Cette réforme, basée sur un bilan caricatural du collège entre mauvaise foi et images d’Epinal, repose sur deux éléments principaux : l’autonomie des établissements et l’interdisciplinarité.
L’autonomie des établissements car elle améliorerait la qualité du système au prétexte d’une plus grande proximité du terrain. L’interdisciplinarité car elle serait porteuse de davantage de sens pour les élèves et envisagée comme solution pour remotiver ceux qui arrivent au collège pour un quart d’entre eux en difficulté scolaire. Qu’en est-il ?
L’autonomie des établissements fait déjà partie de la réalité des collèges : chaque établissement bénéficie d’une marge d’environ 10% de sa dotation afin de mettre en place options et autres dispositifs jugés pertinents localement. Cette marge n’a, pour l’heure, permis qu’une chose : diversifier l’offre éducative d’un collège à l’autre de façon suffisante pour que la concurrence entre eux s’établisse.
L’assouplissement de la carte scolaire a permis une plus grande liberté de choix d’établissement pour les familles et la polarisation sociale des établissements s’est accrue.

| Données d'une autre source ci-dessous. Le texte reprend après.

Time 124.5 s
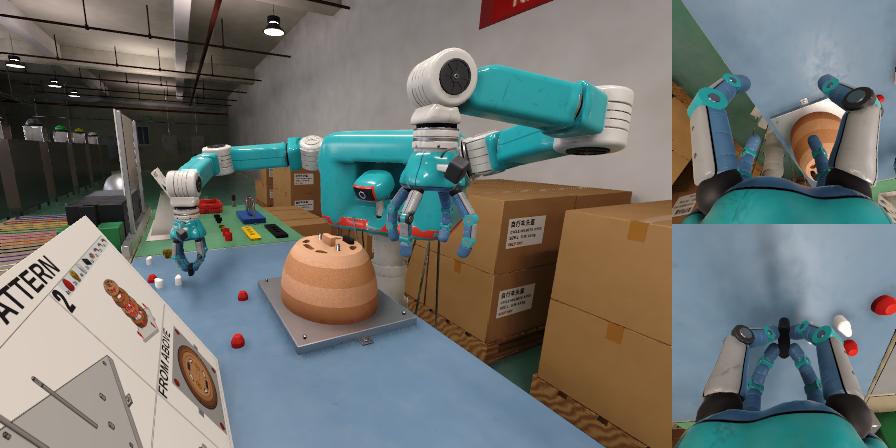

Les conséquences de cette situation, néfastes pour tous et singulièrement pour les élèves issus des catégories sociales les plus défavorisées, ne sont plus à démontrer.
Le Ministère envisage pourtant de doubler la marge d’autonomie laissée à chaque établissement pour la faire passer de 10 à 20%, charge à chaque conseil pédagogique d’en faire le meilleur usage.
Et les conseils pédagogiques auront fort à faire. Sous la présidence du chef d’établissement qui désignera ses interlocuteurs, il faudra décider des heures de cours qui seront transformées en heures « d’accompagnement personnalisé » (AP) ou en « enseignements pratiques interdisciplinaires » (EPI). Car EPI et AP ne viennent pas en sus des heures de cours, mais à leur place !
Il faudra décider des disciplines qui porteront ces dispositifs, à quelle hauteur, sur quel niveau. Autant de choix qui seront différents d’un établissement à l’autre. Il faudra décider de l’organisation de ces dispositifs, des modalités de regroupement des élèves notamment. Qui peut garantir que ne se recréera pas là l’entre-soi tant décrié par le Ministère, lequel met à mal des disciplines et des sections taxées d’élitisme ?
Quant à l’interdisciplinarité, si les professeurs prennent plaisir à travailler ensemble et trouvent un intérêt intellectuel certain à l’interdisciplinarité, là encore, l’idéologie s’est imposée. En effet, la sempiternelle critique de la structuration disciplinaire du second degré réapparaît : elle serait source des difficultés scolaires des élèves, source d’ennui. Aucune étude scientifique n’étaye ce discours mais qu’importe !
Or, la recherche est pour le moins prudente sur l’interdisciplinarité. Elizabeth Bautier l’indique : «Ce que nous avons observé, depuis quelques années, c’est que les meilleurs élèves tirent un avantage supplémentaire de ce genre de dispositif. Les entrées par thème favorisent les élèves qui savent construire un texte ou une réflexion en cherchant dans différents domaines. Ils naviguent entre les savoirs. C’est une tâche sophistiquée qui laisse les plus faibles sur le bord de la route. Avec la généralisation de telles méthodes les écarts vont se creuser.»